Iron Man, my issues:
• I don’t buy unmotivated Bruce Wayne as a character.
• Probably hearing so much about Robert Downey Junior’s great come back, but finding him kind of boring compared to his coked out years (Natural Born Killers, Less than Zero, Chaplin… yeah, I’m probably one of the 5 people left remaining on Earth who was, until recently, only familiar with pre-1995 Robert Downey Jr.)
• The film was choppy, and the pacing was rushed until the third act—before that point, the whole flow of the film was kind of random—I felt like I needed Ritalin just from watching it.
• I don’t mind cartoony (I love Deadpool), but this one didn’t land for me. I think Deadpool had the charm of never taking itself seriously. Iron Man featured unserious characters, but the film was constantly taking itself seriously, never self-jabbing.
• WAY too contrived. The plotting was very forced. And any time he or the plot needed something it was already there. I can take a bit of contrivance, but I much prefer organic, character driven plotting to the characters just doing things because the plot asks for it… like, there was a scene in Iron Man where his second in command is randomly dealing under the table, terrorists who seem to be randomly attacking people, and Iron Man makes his result and gets there just in time to save them. seemed to have a point except “the plot needs it”
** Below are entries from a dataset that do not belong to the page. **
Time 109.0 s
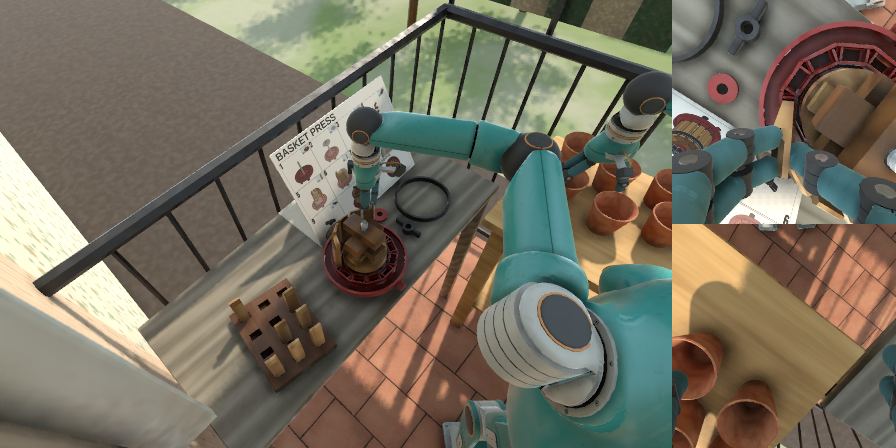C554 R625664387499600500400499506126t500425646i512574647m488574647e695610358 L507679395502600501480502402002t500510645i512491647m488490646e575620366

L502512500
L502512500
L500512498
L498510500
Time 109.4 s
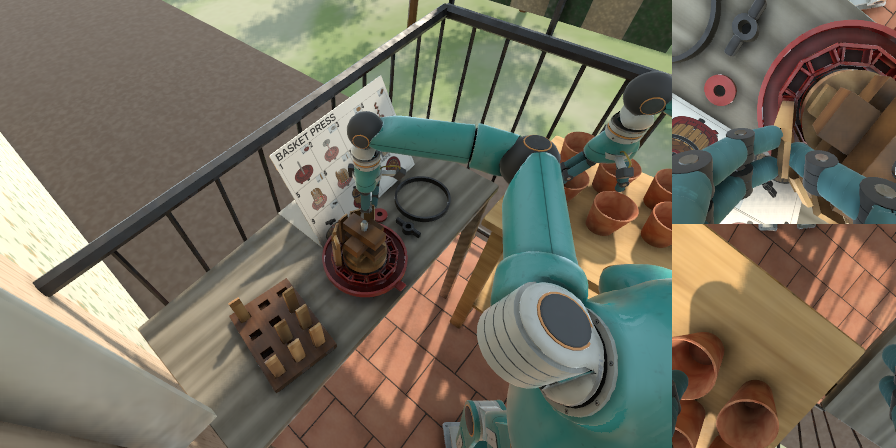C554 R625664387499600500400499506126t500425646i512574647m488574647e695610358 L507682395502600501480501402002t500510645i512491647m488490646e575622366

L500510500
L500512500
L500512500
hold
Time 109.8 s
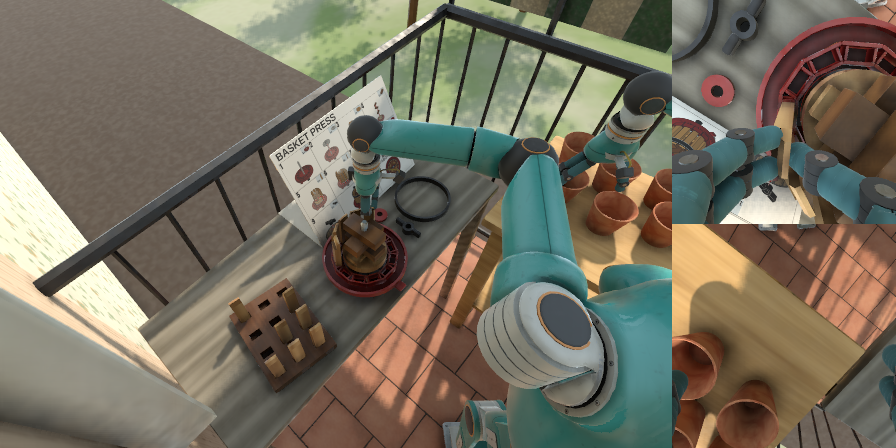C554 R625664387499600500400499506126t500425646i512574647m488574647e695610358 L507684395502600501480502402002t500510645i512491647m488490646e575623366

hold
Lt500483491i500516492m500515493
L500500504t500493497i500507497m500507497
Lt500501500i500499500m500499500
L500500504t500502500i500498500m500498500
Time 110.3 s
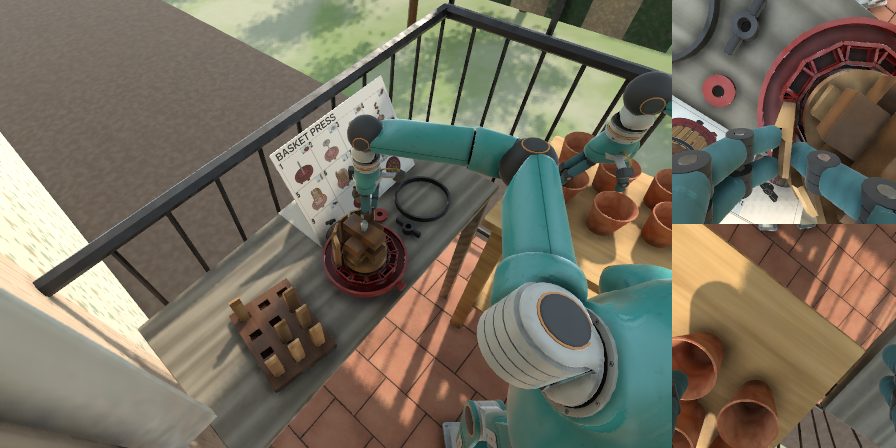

• Because he could just create anything he needs, the stakes never felt important… maybe if I was really high and ignored the fact that Tony Stark can make everything from anything, there would be tension of some sort.
• On the positive: a dirty martini is a great drink. In fact, I didn’t even know I liked olives before I started drinking these in University.
Captain America: Why I liked it
• Better directed. Better written. Action was much better.
• It was a more serious film than Iron Man, but knew exactly when to not take itself seriously. (As opposed to Iron Man, which I mentioned above isn’t serious, but seems to always take itself seriously as a film: it’s like a cheesy metal band).
• Felt like a simultaneous parody and improvement over the 1990s film, The Rocketeer.
• The Nazi parody (Hydra) is funny.
• Hugo Weaving plays a great villain.
• It reminded me of a deliberate Spider-Man 1. Which I kind of like better than the whole accidental mutation.
• Tony Stark’s father/grandfather? He’s clearly based on the historical figure Vannevar Bush, the founder of Raytheon and father of the US military industrial complex - the guy that brought radar to the west, combined it with sonar and depth charge launchers, and figured out a way to take out all those Nazi U-boats sinking the allied convoys. So, I really dig the historical parallels.
I didn’t like how Iron Man kind of ignored those historical parallels for the most part (mentioned the Atomic bomb, but that’s all I picked up on). Not sure what the source material says, I’m a film/video game/novel guy, not a comic guy.